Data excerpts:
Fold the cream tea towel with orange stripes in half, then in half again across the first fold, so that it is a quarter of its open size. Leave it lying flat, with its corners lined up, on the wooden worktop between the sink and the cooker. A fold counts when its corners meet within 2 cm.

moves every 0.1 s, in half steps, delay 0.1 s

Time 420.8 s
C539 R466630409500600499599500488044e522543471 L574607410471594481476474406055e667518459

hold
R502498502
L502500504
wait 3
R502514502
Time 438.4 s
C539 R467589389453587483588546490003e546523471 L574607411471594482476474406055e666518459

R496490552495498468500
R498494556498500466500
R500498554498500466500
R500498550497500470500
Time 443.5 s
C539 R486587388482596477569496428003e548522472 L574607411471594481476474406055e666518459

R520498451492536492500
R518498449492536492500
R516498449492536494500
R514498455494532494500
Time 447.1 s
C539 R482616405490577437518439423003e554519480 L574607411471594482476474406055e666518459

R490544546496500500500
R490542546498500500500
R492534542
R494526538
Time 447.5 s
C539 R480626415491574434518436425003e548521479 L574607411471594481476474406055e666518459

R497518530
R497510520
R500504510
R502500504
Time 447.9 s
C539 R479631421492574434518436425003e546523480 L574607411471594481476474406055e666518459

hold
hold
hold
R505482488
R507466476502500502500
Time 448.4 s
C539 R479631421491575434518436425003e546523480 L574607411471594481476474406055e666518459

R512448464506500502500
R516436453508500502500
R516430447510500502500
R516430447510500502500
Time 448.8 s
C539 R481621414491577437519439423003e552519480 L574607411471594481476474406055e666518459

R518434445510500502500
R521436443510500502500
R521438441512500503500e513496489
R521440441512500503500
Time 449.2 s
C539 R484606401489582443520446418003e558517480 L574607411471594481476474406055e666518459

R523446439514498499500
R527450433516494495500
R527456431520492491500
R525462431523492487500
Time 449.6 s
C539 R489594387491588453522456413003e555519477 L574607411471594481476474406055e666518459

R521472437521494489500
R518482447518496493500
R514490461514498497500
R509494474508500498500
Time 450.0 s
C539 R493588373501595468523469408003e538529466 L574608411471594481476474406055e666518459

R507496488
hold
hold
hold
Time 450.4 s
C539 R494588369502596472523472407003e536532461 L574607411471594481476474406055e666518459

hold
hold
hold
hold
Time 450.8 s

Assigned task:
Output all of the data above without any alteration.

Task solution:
Fold the cream tea towel with orange stripes in half, then in half again across the first fold, so that it is a quarter of its open size. Leave it lying flat, with its corners lined up, on the wooden worktop between the sink and the cooker. A fold counts when its corners meet within 2 cm.

moves every 0.1 s, in half steps, delay 0.1 s

Time 420.8 s
C539 R466630409500600499599500488044e522543471 L574607410471594481476474406055e667518459

hold
R502498502
L502500504
wait 3
R502514502
Time 438.4 s
C539 R467589389453587483588546490003e546523471 L574607411471594482476474406055e666518459

R496490552495498468500
R498494556498500466500
R500498554498500466500
R500498550497500470500
Time 443.5 s
C539 R486587388482596477569496428003e548522472 L574607411471594481476474406055e666518459

R520498451492536492500
R518498449492536492500
R516498449492536494500
R514498455494532494500
Time 447.1 s
C539 R482616405490577437518439423003e554519480 L574607411471594482476474406055e666518459

R490544546496500500500
R490542546498500500500
R492534542
R494526538
Time 447.5 s
C539 R480626415491574434518436425003e548521479 L574607411471594481476474406055e666518459

R497518530
R497510520
R500504510
R502500504
Time 447.9 s
C539 R479631421492574434518436425003e546523480 L574607411471594481476474406055e666518459

hold
hold
hold
R505482488
R507466476502500502500
Time 448.4 s
C539 R479631421491575434518436425003e546523480 L574607411471594481476474406055e666518459

R512448464506500502500
R516436453508500502500
R516430447510500502500
R516430447510500502500
Time 448.8 s
C539 R481621414491577437519439423003e552519480 L574607411471594481476474406055e666518459

R518434445510500502500
R521436443510500502500
R521438441512500503500e513496489
R521440441512500503500
Time 449.2 s
C539 R484606401489582443520446418003e558517480 L574607411471594481476474406055e666518459

R523446439514498499500
R527450433516494495500
R527456431520492491500
R525462431523492487500
Time 449.6 s
C539 R489594387491588453522456413003e555519477 L574607411471594481476474406055e666518459

R521472437521494489500
R518482447518496493500
R514490461514498497500
R509494474508500498500
Time 450.0 s
C539 R493588373501595468523469408003e538529466 L574608411471594481476474406055e666518459

R507496488
hold
hold
hold
Time 450.4 s
C539 R494588369502596472523472407003e536532461 L574607411471594481476474406055e666518459

hold
hold
hold
hold
Time 450.8 s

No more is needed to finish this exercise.